Vulnerability Management

Integrated Vulnerability Management

ColorTokens Xshield empowers you with powerful micro-segmentation to safeguard your critical assets. We've significantly enhanced this protection by seamlessly integrating vulnerability management directly into the platform, providing you with clear and actionable insights into known operating system vulnerabilities across your entire environment. This comprehensive capability extends to both systems with the Xshield agent installed and agentless systems protected by the Xshield Gatekeeper.

This integrated vulnerability is supported only on modern Windows and Linux Operating Systems. It is currently unspported on AIX, legacy Linux Operating Systems and Solaris systems.

Leveraging Existing Vulnerability Management

To activate this powerful feature, simply select and enable one of your existing vulnerability management solutions from the integration page within the Xshield platform. After a 24-hour synchronization period, detailed vulnerability information will be readily available on the asset page. The Xshield user interface (UI) is updated every 24 hours with the most current vulnerability data.

Important Note: This integration is designed to provide comprehensive visibility into vulnerabilities reported by your existing solutions. It does not replace your current vulnerability management tools. Remediation actions must still be performed within your chosen vulnerability management platform.

In-Depth Vulnerability Analysis for Agent-Managed Assets

For assets with the Xshield agent installed, the agent diligently collects detailed operating system information, including the OS type, version, and applied patches. This data is then rigorously compared against the vulnerability database of your integrated solution. When a match is found, the asset page in Xshield will display:

• Number of Detected Vulnerabilities: A clear count of identified OS vulnerabilities.

• CVE Details: Comprehensive information about each vulnerability, including advisories, solutions, and tools, sourced directly from the NIST Vulnerability Database (NVD).

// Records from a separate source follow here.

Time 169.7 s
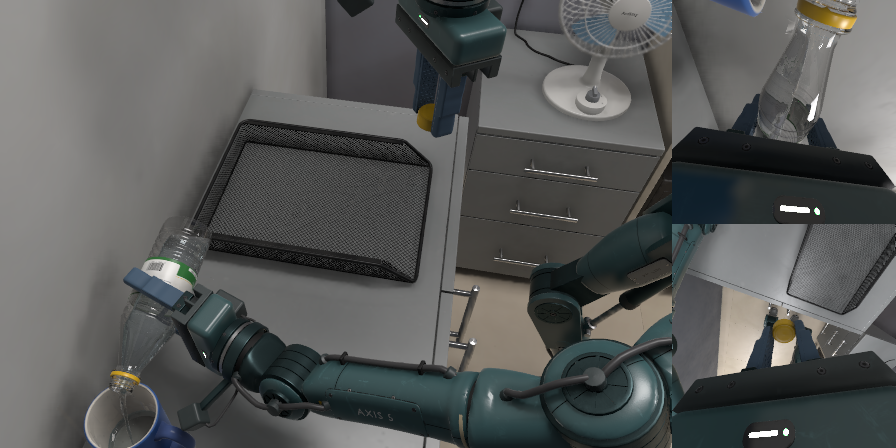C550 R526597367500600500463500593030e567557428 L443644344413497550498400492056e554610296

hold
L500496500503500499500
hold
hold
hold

• Vulnerability Severity: Categorized as low, medium, high, or critical, based on the CVSS 3.1 score, providing a clear understanding of risk levels.

• Remote Code Execution (RCE) Indicator: Flags vulnerabilities that can be exploited by remote attackers, highlighting critical threats.

• Known Exploit Indicator: Identifies vulnerabilities with publicly available exploits from databases like Exploit-DB, enabling proactive defense against known attack vectors.

The Xshield UI provides robust filtering options, allowing you to quickly and easily search for assets based on vulnerability severity, CVE identifiers, RCE status, known exploit status, and more. This empowers you to rapidly identify and prioritize vulnerable assets for remediation.

Benefits

• Direct, centralized visibility into vulnerability information within the Xshield platform, eliminating the need to navigate multiple interfaces.

• Streamlined vulnerability assessment and prioritization, enabling rapid response to potential threats.

• Enhanced security posture through proactive identification and mitigation of vulnerabilities.

Extending Vulnerability Management to Agentless Systems Behind the Xshield Gatekeeper

For systems protected by the Xshield Gatekeeper, which do not have an agent installed, Xshield utilizes advanced protocol fingerprinting to identify operating system information. The Gatekeeper analyzes protocols like Modbus, S7, and EtherIP, which often contain valuable details about the OS version and model. This critical information is then meticulously compared against the NIST vulnerability database to identify potential vulnerabilities.

Enhanced Port-Level Vulnerability Visibility

ColorTokens Xshield now provides enhanced port-level vulnerability visibility. For protocols like RDP, SMB, and FTP, relevant CVEs are displayed directly on the ports page. This feature applies to both agent-managed and agentless systems protected by the Gatekeeper.

By providing vulnerability information directly within the Xshield UI, alongside the powerful visualizer, you gain a comprehensive understanding of potential attack vectors and can effectively reduce the attack surface of your critical assets.

Key Takeaways

• ColorTokens Xshield seamlessly integrates with your existing vulnerability management solutions to provide comprehensive vulnerability visibility.

• Vulnerability information is readily available within the Xshield UI, simplifying assessment and prioritization.

• The solution covers both agent-managed and agentless systems, ensuring comprehensive protection across your environment.

• Port level vulnerability information is shown directly in the UI.

• Remediation is handled by your existing vulnerability management solution.